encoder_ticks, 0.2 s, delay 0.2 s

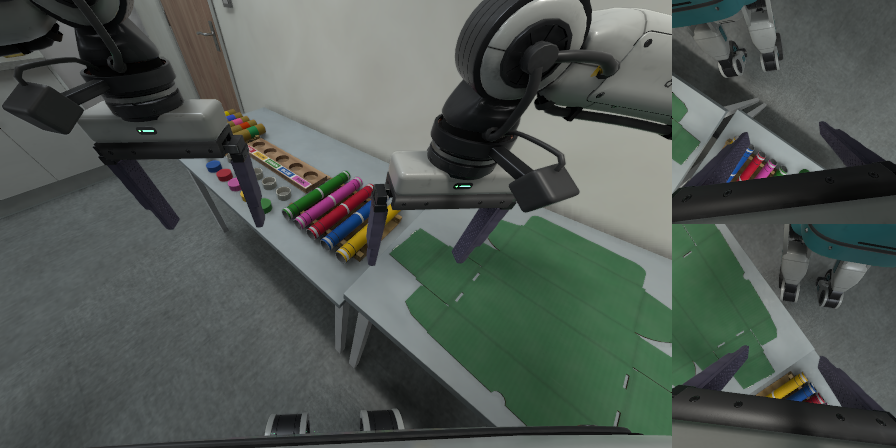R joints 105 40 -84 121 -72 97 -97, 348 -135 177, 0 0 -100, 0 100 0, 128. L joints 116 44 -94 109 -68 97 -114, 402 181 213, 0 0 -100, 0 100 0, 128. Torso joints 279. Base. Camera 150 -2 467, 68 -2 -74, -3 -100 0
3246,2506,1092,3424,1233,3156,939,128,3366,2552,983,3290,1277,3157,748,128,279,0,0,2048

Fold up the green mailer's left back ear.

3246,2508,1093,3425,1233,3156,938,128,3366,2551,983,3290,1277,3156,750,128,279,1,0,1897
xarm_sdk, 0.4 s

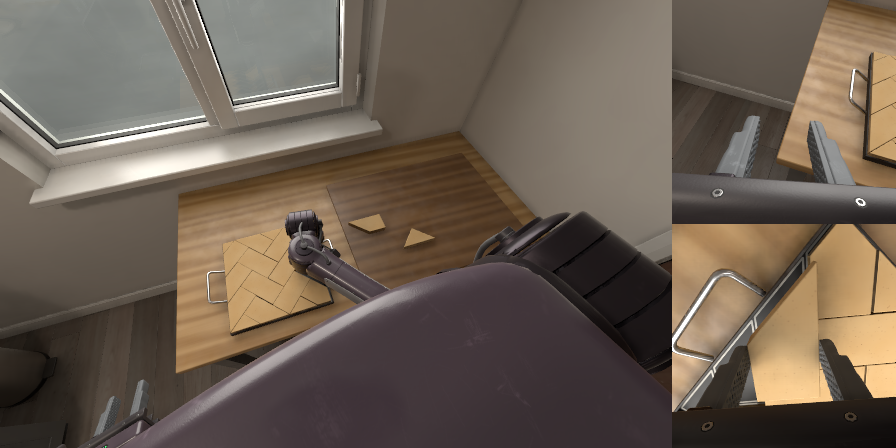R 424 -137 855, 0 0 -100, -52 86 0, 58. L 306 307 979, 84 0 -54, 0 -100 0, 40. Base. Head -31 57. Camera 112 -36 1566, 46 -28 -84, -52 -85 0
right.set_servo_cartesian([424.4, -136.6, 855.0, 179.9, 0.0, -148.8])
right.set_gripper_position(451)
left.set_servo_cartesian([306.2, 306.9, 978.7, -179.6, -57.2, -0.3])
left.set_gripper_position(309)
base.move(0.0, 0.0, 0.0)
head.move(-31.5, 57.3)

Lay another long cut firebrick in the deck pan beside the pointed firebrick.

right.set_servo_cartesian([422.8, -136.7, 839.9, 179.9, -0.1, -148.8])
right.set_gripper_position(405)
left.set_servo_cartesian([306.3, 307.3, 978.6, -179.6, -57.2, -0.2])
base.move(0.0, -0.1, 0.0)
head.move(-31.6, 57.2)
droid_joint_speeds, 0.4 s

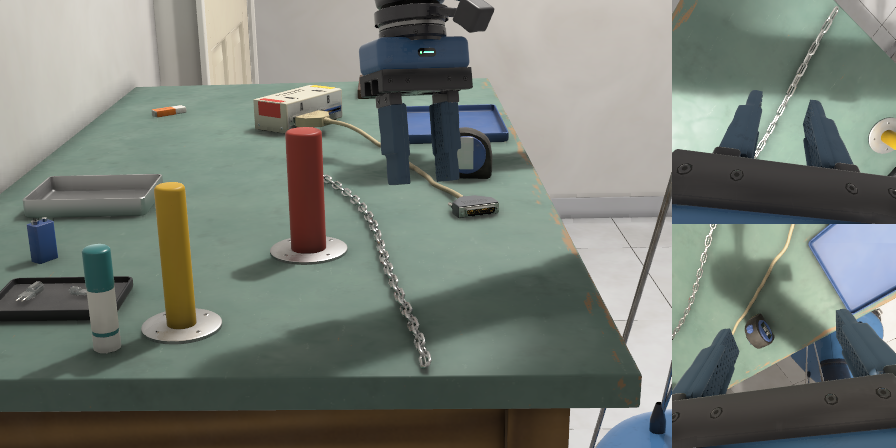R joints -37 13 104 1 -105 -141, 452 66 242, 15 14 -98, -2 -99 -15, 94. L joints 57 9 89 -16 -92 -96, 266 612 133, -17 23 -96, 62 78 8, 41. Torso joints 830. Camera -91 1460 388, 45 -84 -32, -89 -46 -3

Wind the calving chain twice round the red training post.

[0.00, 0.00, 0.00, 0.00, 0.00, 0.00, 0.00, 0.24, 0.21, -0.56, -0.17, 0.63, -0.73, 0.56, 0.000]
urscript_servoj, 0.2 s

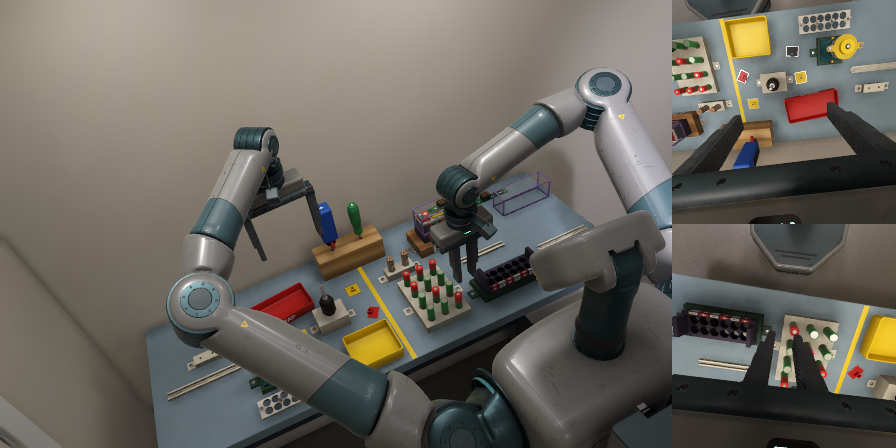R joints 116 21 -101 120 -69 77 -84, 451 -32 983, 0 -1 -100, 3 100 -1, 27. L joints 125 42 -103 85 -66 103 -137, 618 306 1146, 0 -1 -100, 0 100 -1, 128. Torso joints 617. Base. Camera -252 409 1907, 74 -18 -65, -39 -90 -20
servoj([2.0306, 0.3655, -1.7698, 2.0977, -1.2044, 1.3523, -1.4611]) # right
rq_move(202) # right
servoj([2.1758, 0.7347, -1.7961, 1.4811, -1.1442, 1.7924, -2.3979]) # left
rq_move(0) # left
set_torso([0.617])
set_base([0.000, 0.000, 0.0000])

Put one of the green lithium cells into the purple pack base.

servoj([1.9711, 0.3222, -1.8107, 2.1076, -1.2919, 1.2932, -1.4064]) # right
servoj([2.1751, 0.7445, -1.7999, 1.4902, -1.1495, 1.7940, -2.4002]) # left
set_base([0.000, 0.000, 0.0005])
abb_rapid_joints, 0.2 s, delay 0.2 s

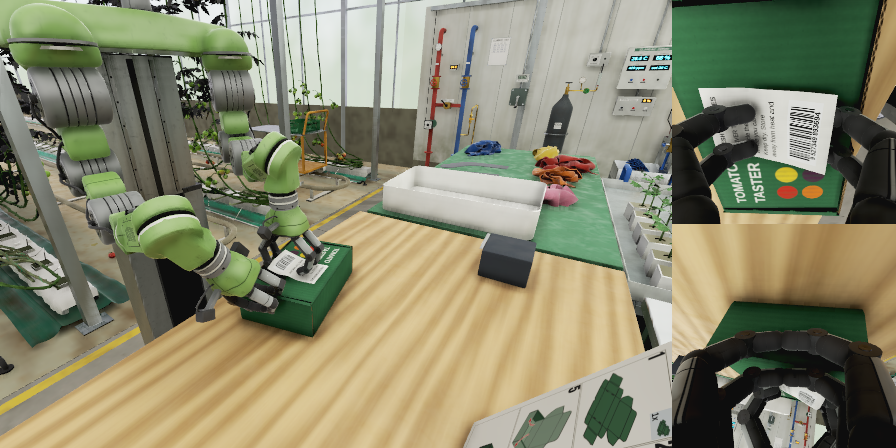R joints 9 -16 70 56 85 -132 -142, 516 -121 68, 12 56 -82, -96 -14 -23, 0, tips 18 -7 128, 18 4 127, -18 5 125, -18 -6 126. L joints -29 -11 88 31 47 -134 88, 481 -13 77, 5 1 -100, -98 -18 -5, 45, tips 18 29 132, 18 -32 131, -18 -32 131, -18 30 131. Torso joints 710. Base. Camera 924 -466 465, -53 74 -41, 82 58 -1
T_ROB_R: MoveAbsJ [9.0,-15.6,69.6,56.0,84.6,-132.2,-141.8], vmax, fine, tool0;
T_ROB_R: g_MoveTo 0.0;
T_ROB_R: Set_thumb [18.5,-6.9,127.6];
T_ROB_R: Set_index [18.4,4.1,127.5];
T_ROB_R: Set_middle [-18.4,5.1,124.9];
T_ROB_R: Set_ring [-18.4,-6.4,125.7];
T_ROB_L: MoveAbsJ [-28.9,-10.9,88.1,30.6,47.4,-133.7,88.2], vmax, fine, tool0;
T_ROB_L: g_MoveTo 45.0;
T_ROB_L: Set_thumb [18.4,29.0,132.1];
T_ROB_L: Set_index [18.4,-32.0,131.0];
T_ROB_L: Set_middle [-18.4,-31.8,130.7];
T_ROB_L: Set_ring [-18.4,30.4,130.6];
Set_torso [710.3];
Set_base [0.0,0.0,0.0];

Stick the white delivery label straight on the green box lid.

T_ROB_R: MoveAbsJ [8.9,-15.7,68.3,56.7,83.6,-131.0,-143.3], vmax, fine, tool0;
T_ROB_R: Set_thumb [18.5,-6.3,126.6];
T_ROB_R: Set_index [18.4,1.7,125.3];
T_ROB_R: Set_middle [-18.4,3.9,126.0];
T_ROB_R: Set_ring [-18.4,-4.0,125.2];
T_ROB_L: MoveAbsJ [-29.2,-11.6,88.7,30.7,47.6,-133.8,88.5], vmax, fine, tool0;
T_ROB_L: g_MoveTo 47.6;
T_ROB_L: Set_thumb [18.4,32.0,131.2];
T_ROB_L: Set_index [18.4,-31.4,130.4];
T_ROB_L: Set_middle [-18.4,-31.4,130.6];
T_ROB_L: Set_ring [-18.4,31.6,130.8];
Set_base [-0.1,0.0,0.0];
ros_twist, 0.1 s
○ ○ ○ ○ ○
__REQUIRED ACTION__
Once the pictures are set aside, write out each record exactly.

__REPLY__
encoder_ticks, 0.2 s, delay 0.2 s

R joints 105 40 -84 121 -72 97 -97, 348 -135 177, 0 0 -100, 0 100 0, 128. L joints 116 44 -94 109 -68 97 -114, 402 181 213, 0 0 -100, 0 100 0, 128. Torso joints 279. Base. Camera 150 -2 467, 68 -2 -74, -3 -100 0
3246,2506,1092,3424,1233,3156,939,128,3366,2552,983,3290,1277,3157,748,128,279,0,0,2048

Fold up the green mailer's left back ear.

3246,2508,1093,3425,1233,3156,938,128,3366,2551,983,3290,1277,3156,750,128,279,1,0,1897
xarm_sdk, 0.4 s

R 424 -137 855, 0 0 -100, -52 86 0, 58. L 306 307 979, 84 0 -54, 0 -100 0, 40. Base. Head -31 57. Camera 112 -36 1566, 46 -28 -84, -52 -85 0
right.set_servo_cartesian([424.4, -136.6, 855.0, 179.9, 0.0, -148.8])
right.set_gripper_position(451)
left.set_servo_cartesian([306.2, 306.9, 978.7, -179.6, -57.2, -0.3])
left.set_gripper_position(309)
base.move(0.0, 0.0, 0.0)
head.move(-31.5, 57.3)

Lay another long cut firebrick in the deck pan beside the pointed firebrick.

right.set_servo_cartesian([422.8, -136.7, 839.9, 179.9, -0.1, -148.8])
right.set_gripper_position(405)
left.set_servo_cartesian([306.3, 307.3, 978.6, -179.6, -57.2, -0.2])
base.move(0.0, -0.1, 0.0)
head.move(-31.6, 57.2)
droid_joint_speeds, 0.4 s

R joints -37 13 104 1 -105 -141, 452 66 242, 15 14 -98, -2 -99 -15, 94. L joints 57 9 89 -16 -92 -96, 266 612 133, -17 23 -96, 62 78 8, 41. Torso joints 830. Camera -91 1460 388, 45 -84 -32, -89 -46 -3

Wind the calving chain twice round the red training post.

[0.00, 0.00, 0.00, 0.00, 0.00, 0.00, 0.00, 0.24, 0.21, -0.56, -0.17, 0.63, -0.73, 0.56, 0.000]
urscript_servoj, 0.2 s

R joints 116 21 -101 120 -69 77 -84, 451 -32 983, 0 -1 -100, 3 100 -1, 27. L joints 125 42 -103 85 -66 103 -137, 618 306 1146, 0 -1 -100, 0 100 -1, 128. Torso joints 617. Base. Camera -252 409 1907, 74 -18 -65, -39 -90 -20
servoj([2.0306, 0.3655, -1.7698, 2.0977, -1.2044, 1.3523, -1.4611]) # right
rq_move(202) # right
servoj([2.1758, 0.7347, -1.7961, 1.4811, -1.1442, 1.7924, -2.3979]) # left
rq_move(0) # left
set_torso([0.617])
set_base([0.000, 0.000, 0.0000])

Put one of the green lithium cells into the purple pack base.

servoj([1.9711, 0.3222, -1.8107, 2.1076, -1.2919, 1.2932, -1.4064]) # right
servoj([2.1751, 0.7445, -1.7999, 1.4902, -1.1495, 1.7940, -2.4002]) # left
set_base([0.000, 0.000, 0.0005])
abb_rapid_joints, 0.2 s, delay 0.2 s

R joints 9 -16 70 56 85 -132 -142, 516 -121 68, 12 56 -82, -96 -14 -23, 0, tips 18 -7 128, 18 4 127, -18 5 125, -18 -6 126. L joints -29 -11 88 31 47 -134 88, 481 -13 77, 5 1 -100, -98 -18 -5, 45, tips 18 29 132, 18 -32 131, -18 -32 131, -18 30 131. Torso joints 710. Base. Camera 924 -466 465, -53 74 -41, 82 58 -1
T_ROB_R: MoveAbsJ [9.0,-15.6,69.6,56.0,84.6,-132.2,-141.8], vmax, fine, tool0;
T_ROB_R: g_MoveTo 0.0;
T_ROB_R: Set_thumb [18.5,-6.9,127.6];
T_ROB_R: Set_index [18.4,4.1,127.5];
T_ROB_R: Set_middle [-18.4,5.1,124.9];
T_ROB_R: Set_ring [-18.4,-6.4,125.7];
T_ROB_L: MoveAbsJ [-28.9,-10.9,88.1,30.6,47.4,-133.7,88.2], vmax, fine, tool0;
T_ROB_L: g_MoveTo 45.0;
T_ROB_L: Set_thumb [18.4,29.0,132.1];
T_ROB_L: Set_index [18.4,-32.0,131.0];
T_ROB_L: Set_middle [-18.4,-31.8,130.7];
T_ROB_L: Set_ring [-18.4,30.4,130.6];
Set_torso [710.3];
Set_base [0.0,0.0,0.0];

Stick the white delivery label straight on the green box lid.

T_ROB_R: MoveAbsJ [8.9,-15.7,68.3,56.7,83.6,-131.0,-143.3], vmax, fine, tool0;
T_ROB_R: Set_thumb [18.5,-6.3,126.6];
T_ROB_R: Set_index [18.4,1.7,125.3];
T_ROB_R: Set_middle [-18.4,3.9,126.0];
T_ROB_R: Set_ring [-18.4,-4.0,125.2];
T_ROB_L: MoveAbsJ [-29.2,-11.6,88.7,30.7,47.6,-133.8,88.5], vmax, fine, tool0;
T_ROB_L: g_MoveTo 47.6;
T_ROB_L: Set_thumb [18.4,32.0,131.2];
T_ROB_L: Set_index [18.4,-31.4,130.4];
T_ROB_L: Set_middle [-18.4,-31.4,130.6];
T_ROB_L: Set_ring [-18.4,31.6,130.8];
Set_base [-0.1,0.0,0.0];
ros_twist, 0.1 s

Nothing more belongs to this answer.